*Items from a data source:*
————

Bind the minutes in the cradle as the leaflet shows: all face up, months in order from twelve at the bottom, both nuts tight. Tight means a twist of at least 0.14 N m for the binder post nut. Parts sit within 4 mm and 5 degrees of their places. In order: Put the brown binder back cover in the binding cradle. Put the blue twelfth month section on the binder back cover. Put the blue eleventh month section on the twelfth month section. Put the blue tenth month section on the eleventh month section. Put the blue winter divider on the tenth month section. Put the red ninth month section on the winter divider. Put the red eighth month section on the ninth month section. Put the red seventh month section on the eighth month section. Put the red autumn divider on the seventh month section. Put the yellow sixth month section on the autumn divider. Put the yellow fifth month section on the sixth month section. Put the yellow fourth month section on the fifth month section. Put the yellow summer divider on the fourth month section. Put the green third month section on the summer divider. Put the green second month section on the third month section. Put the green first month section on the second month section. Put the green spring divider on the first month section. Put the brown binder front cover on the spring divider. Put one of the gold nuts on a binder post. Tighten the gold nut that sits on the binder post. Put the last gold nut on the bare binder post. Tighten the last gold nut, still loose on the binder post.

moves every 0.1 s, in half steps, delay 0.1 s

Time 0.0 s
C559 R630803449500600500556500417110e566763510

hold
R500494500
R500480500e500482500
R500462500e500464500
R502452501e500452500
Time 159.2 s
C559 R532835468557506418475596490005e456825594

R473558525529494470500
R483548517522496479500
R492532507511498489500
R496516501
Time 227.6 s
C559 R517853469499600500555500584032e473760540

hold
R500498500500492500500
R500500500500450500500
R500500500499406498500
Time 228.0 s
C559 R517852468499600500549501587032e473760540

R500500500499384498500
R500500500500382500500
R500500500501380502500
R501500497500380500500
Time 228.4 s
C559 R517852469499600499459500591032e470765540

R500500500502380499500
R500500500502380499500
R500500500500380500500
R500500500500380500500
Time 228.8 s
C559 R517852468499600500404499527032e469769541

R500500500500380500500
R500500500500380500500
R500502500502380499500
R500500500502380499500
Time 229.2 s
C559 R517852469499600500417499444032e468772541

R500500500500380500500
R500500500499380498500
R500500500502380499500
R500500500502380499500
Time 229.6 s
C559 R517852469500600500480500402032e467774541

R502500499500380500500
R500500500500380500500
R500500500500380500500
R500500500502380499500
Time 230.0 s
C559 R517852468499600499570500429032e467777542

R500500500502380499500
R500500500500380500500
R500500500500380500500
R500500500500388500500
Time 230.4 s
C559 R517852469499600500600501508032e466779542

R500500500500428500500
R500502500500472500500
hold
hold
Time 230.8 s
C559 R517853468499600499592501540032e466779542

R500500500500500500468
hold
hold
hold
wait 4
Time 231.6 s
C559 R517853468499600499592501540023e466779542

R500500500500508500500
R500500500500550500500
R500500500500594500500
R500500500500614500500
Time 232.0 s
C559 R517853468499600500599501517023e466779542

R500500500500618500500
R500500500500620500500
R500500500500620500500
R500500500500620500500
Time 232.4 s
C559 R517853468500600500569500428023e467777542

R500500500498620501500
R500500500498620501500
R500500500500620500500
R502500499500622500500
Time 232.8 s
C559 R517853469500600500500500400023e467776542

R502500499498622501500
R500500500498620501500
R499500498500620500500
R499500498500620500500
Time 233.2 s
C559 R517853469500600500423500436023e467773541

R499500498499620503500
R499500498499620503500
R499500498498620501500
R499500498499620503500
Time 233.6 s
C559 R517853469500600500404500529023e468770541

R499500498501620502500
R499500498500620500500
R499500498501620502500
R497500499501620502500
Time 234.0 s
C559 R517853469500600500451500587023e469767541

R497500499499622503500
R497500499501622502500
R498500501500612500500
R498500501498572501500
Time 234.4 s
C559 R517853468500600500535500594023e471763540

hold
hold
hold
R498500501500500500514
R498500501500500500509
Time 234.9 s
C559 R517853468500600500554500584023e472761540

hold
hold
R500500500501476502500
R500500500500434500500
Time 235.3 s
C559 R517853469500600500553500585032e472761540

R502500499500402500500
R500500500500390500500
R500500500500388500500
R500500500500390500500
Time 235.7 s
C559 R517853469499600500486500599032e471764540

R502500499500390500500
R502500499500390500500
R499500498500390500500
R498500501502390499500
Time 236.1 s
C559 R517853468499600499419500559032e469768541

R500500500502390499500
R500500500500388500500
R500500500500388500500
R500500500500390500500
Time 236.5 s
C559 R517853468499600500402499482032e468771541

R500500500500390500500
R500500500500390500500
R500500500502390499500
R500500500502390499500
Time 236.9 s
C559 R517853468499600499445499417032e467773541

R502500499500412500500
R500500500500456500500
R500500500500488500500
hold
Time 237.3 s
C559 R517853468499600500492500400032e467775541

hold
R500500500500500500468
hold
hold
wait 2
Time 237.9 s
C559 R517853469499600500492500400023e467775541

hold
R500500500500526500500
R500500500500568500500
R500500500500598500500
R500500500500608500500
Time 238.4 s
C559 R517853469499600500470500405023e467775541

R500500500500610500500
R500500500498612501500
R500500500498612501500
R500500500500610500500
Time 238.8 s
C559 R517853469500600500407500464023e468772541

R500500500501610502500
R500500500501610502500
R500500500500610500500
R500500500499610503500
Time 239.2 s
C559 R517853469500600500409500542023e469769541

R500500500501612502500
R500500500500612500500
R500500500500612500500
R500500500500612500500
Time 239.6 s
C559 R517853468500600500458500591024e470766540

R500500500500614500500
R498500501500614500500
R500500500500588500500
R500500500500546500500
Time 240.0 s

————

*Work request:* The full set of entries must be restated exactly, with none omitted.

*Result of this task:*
Bind the minutes in the cradle as the leaflet shows: all face up, months in order from twelve at the bottom, both nuts tight. Tight means a twist of at least 0.14 N m for the binder post nut. Parts sit within 4 mm and 5 degrees of their places. In order: Put the brown binder back cover in the binding cradle. Put the blue twelfth month section on the binder back cover. Put the blue eleventh month section on the twelfth month section. Put the blue tenth month section on the eleventh month section. Put the blue winter divider on the tenth month section. Put the red ninth month section on the winter divider. Put the red eighth month section on the ninth month section. Put the red seventh month section on the eighth month section. Put the red autumn divider on the seventh month section. Put the yellow sixth month section on the autumn divider. Put the yellow fifth month section on the sixth month section. Put the yellow fourth month section on the fifth month section. Put the yellow summer divider on the fourth month section. Put the green third month section on the summer divider. Put the green second month section on the third month section. Put the green first month section on the second month section. Put the green spring divider on the first month section. Put the brown binder front cover on the spring divider. Put one of the gold nuts on a binder post. Tighten the gold nut that sits on the binder post. Put the last gold nut on the bare binder post. Tighten the last gold nut, still loose on the binder post.

moves every 0.1 s, in half steps, delay 0.1 s

Time 0.0 s
C559 R630803449500600500556500417110e566763510

hold
R500494500
R500480500e500482500
R500462500e500464500
R502452501e500452500
Time 159.2 s
C559 R532835468557506418475596490005e456825594

R473558525529494470500
R483548517522496479500
R492532507511498489500
R496516501
Time 227.6 s
C559 R517853469499600500555500584032e473760540

hold
R500498500500492500500
R500500500500450500500
R500500500499406498500
Time 228.0 s
C559 R517852468499600500549501587032e473760540

R500500500499384498500
R500500500500382500500
R500500500501380502500
R501500497500380500500
Time 228.4 s
C559 R517852469499600499459500591032e470765540

R500500500502380499500
R500500500502380499500
R500500500500380500500
R500500500500380500500
Time 228.8 s
C559 R517852468499600500404499527032e469769541

R500500500500380500500
R500500500500380500500
R500502500502380499500
R500500500502380499500
Time 229.2 s
C559 R517852469499600500417499444032e468772541

R500500500500380500500
R500500500499380498500
R500500500502380499500
R500500500502380499500
Time 229.6 s
C559 R517852469500600500480500402032e467774541

R502500499500380500500
R500500500500380500500
R500500500500380500500
R500500500502380499500
Time 230.0 s
C559 R517852468499600499570500429032e467777542

R500500500502380499500
R500500500500380500500
R500500500500380500500
R500500500500388500500
Time 230.4 s
C559 R517852469499600500600501508032e466779542

R500500500500428500500
R500502500500472500500
hold
hold
Time 230.8 s
C559 R517853468499600499592501540032e466779542

R500500500500500500468
hold
hold
hold
wait 4
Time 231.6 s
C559 R517853468499600499592501540023e466779542

R500500500500508500500
R500500500500550500500
R500500500500594500500
R500500500500614500500
Time 232.0 s
C559 R517853468499600500599501517023e466779542

R500500500500618500500
R500500500500620500500
R500500500500620500500
R500500500500620500500
Time 232.4 s
C559 R517853468500600500569500428023e467777542

R500500500498620501500
R500500500498620501500
R500500500500620500500
R502500499500622500500
Time 232.8 s
C559 R517853469500600500500500400023e467776542

R502500499498622501500
R500500500498620501500
R499500498500620500500
R499500498500620500500
Time 233.2 s
C559 R517853469500600500423500436023e467773541

R499500498499620503500
R499500498499620503500
R499500498498620501500
R499500498499620503500
Time 233.6 s
C559 R517853469500600500404500529023e468770541

R499500498501620502500
R499500498500620500500
R499500498501620502500
R497500499501620502500
Time 234.0 s
C559 R517853469500600500451500587023e469767541

R497500499499622503500
R497500499501622502500
R498500501500612500500
R498500501498572501500
Time 234.4 s
C559 R517853468500600500535500594023e471763540

hold
hold
hold
R498500501500500500514
R498500501500500500509
Time 234.9 s
C559 R517853468500600500554500584023e472761540

hold
hold
R500500500501476502500
R500500500500434500500
Time 235.3 s
C559 R517853469500600500553500585032e472761540

R502500499500402500500
R500500500500390500500
R500500500500388500500
R500500500500390500500
Time 235.7 s
C559 R517853469499600500486500599032e471764540

R502500499500390500500
R502500499500390500500
R499500498500390500500
R498500501502390499500
Time 236.1 s
C559 R517853468499600499419500559032e469768541

R500500500502390499500
R500500500500388500500
R500500500500388500500
R500500500500390500500
Time 236.5 s
C559 R517853468499600500402499482032e468771541

R500500500500390500500
R500500500500390500500
R500500500502390499500
R500500500502390499500
Time 236.9 s
C559 R517853468499600499445499417032e467773541

R502500499500412500500
R500500500500456500500
R500500500500488500500
hold
Time 237.3 s
C559 R517853468499600500492500400032e467775541

hold
R500500500500500500468
hold
hold
wait 2
Time 237.9 s
C559 R517853469499600500492500400023e467775541

hold
R500500500500526500500
R500500500500568500500
R500500500500598500500
R500500500500608500500
Time 238.4 s
C559 R517853469499600500470500405023e467775541

R500500500500610500500
R500500500498612501500
R500500500498612501500
R500500500500610500500
Time 238.8 s
C559 R517853469500600500407500464023e468772541

R500500500501610502500
R500500500501610502500
R500500500500610500500
R500500500499610503500
Time 239.2 s
C559 R517853469500600500409500542023e469769541

R500500500501612502500
R500500500500612500500
R500500500500612500500
R500500500500612500500
Time 239.6 s
C559 R517853468500600500458500591024e470766540

R500500500500614500500
R498500501500614500500
R500500500500588500500
R500500500500546500500
Time 240.0 s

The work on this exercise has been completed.